Aristokratlardan burjuvalara kadar herkes bir parça porselen sahibi olmak için liman dükkanlarında sıraya girer oldu. Avrupalı ustalar yüz yıllarca kıskançlıktan öldüler. Çünkü, ne yapıp ettilerse de bu işin sırrına vakıf olamadılar. Yüzyıllarca çalıştılar, ama işi 18. yüzyılın sonuna kadar çözemediler. Porselenin Osmanlı topraklarında ve Avrupa’daki hikayesinin devamını esaslı bir sanatçıdan, Serdar Gülgün’den dinleyeceğiz.
Serdar Gülgün, porselenin önceleri sadece mutfak eşyası olarak rağbet gördüğünü söylüyor. "Ama, Çin’den vazolar ve biblolar gelince, Avrupalı ve Osmanlı, porselenin işlevsel olmanın dışında estetik bir boyutu olduğunu da anladı" diyor. Osmanlı’da semaver takımları, nargileler, abajurlar, aplikler, avizeler, küçük ve büyük gürz vazolar, burmalı, kavuk, kandil, şale, zülfü aruz, lale, küp bir dekorasyon malzemesi olarak çok rağbet görürmüş.
Porselenin eski adı fağfur
Serdar Gülgün, porselenin bir dekorasyon malzemesi olarak da yaşanan mekana eşi bulunmaz bir güzellik kattığını söylüyor. Ve doğrudan bizim memleketteki etkisine geçiyor.

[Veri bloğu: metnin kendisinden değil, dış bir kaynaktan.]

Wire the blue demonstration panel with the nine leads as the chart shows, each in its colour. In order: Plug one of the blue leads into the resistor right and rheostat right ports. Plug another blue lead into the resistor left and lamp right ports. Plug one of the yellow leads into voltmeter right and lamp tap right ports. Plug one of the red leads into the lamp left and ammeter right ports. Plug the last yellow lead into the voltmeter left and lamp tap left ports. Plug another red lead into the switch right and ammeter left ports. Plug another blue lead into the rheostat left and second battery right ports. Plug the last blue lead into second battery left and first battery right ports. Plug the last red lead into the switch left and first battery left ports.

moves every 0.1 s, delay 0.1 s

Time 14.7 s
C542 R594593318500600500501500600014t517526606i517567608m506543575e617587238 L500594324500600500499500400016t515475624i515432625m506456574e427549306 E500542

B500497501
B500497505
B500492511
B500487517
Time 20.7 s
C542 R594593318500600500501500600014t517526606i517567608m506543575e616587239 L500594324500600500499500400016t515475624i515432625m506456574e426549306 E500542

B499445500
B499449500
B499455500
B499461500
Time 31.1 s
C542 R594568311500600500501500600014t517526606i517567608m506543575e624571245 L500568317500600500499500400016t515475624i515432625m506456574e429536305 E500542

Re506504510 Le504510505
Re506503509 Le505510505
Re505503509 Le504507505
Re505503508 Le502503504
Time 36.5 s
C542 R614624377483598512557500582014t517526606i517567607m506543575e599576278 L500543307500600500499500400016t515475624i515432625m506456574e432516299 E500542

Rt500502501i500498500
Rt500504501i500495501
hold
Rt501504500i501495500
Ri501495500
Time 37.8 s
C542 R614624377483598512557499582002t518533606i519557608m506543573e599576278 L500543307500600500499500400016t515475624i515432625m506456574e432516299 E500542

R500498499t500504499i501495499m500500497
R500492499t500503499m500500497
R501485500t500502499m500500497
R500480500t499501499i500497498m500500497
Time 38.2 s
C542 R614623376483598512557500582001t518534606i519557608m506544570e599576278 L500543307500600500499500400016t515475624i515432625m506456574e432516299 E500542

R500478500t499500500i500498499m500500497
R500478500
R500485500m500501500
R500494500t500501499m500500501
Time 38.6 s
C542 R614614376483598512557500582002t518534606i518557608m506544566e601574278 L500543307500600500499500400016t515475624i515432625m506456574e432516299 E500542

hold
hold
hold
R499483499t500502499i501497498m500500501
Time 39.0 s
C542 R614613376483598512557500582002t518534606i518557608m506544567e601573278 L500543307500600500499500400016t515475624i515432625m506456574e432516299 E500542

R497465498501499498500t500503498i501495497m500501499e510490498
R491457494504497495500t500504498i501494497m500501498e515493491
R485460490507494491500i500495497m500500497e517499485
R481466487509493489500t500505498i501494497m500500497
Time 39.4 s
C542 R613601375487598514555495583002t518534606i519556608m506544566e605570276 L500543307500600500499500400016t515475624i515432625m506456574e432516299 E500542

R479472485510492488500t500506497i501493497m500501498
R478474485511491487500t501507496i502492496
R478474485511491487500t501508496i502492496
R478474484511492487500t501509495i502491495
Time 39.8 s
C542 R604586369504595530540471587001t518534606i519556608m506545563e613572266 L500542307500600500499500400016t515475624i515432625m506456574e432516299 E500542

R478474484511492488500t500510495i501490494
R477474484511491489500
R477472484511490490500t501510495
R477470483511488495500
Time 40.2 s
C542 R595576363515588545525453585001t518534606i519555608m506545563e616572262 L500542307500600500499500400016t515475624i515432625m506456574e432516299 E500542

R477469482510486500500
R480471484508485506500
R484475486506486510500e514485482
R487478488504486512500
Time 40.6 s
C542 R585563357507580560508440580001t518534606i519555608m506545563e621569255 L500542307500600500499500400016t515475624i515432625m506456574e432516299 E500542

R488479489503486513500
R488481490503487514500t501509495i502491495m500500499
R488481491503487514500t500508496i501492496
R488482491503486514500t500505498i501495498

"Osmanlı, porselene ’fağfur’ adı vermiş. Bu isim Çin imparatorları için de kullanılırmış. Katip Çelebi, 17. yüzyılın ortalarında yazdığı Cihannüma adlı eserinde ’fağfur’ diye bahsettiği porseleni uzun uzun anlatıyor. Biliyorsunuz porselen özel bir kilden yapılır. Ateşle temas ederek şekillendiği ve güzelleştiği için adına ’ateş sanatı’ diyenler de olmuş. Ama Katip Çelebi, ustalığın esasını kavrayamadığı için tıpkı Avrupalılar gibi kendine göre tarifler çıkarıyor ve şöyle diyor: ’Fağfurun aslı gayet latif bir ak taştır ki letafetine eş yoktur. O taşı döverler ve elekten geçirirler.’ Bu tabii o zamanların genel düşüncesiydi. Ama Çelebi, porselene hakkını çok güzel teslim etmiş ve bu eşsiz malzemeyi şöyle betimlemiş: ’Ve fağfuride üç hassasiyet vardır ki yeşimden gayrı hiçbir cevherde yoktur: Biri budur ki, içine her ne konsa tortusu aşağı çöküp saf eyler. İkincisi bu ki eskimez. Üçüncüsü elmastan başka hiçbir nesne tesir edip çizmez. Elması onunla tecrübe ederler... Ondan yemek ve şarap içmek aklı artırır, ferahlık verir. Ve her ne kadar kalın olup ettikleri nakış gözükmese de ateşe, ya ışığa, ya da güneşe tutsalar, nakış meydana çıkar.’"
Serdar Gülgün’ün porselenle teması ise antika üzerine danışmanlık yaptığı sırada başlamış. Bundan iki yıl kadar önce dünyanın en önemli porselen markalarından biri olan Herend’den bir teklif almış. Herend’in temsilcileri, Gülgün’e firmanın bir Osmanlı serisi yapmayı planladığını belirtmiş ve bu işi ona teklif etmişler. Başlamış çalışmaya ve o dünya güzeli, tığ gibi uzayan taç yaprakları olan İstanbul lalesini işlemiş porselene. Koleksiyon çok beğenilmiş. Ardından Osmanlı karanfillerini çıkarmış ortaya. Bu iki seri şimdi dünyanın her yerindeki Herend mağazalarında satılıyor.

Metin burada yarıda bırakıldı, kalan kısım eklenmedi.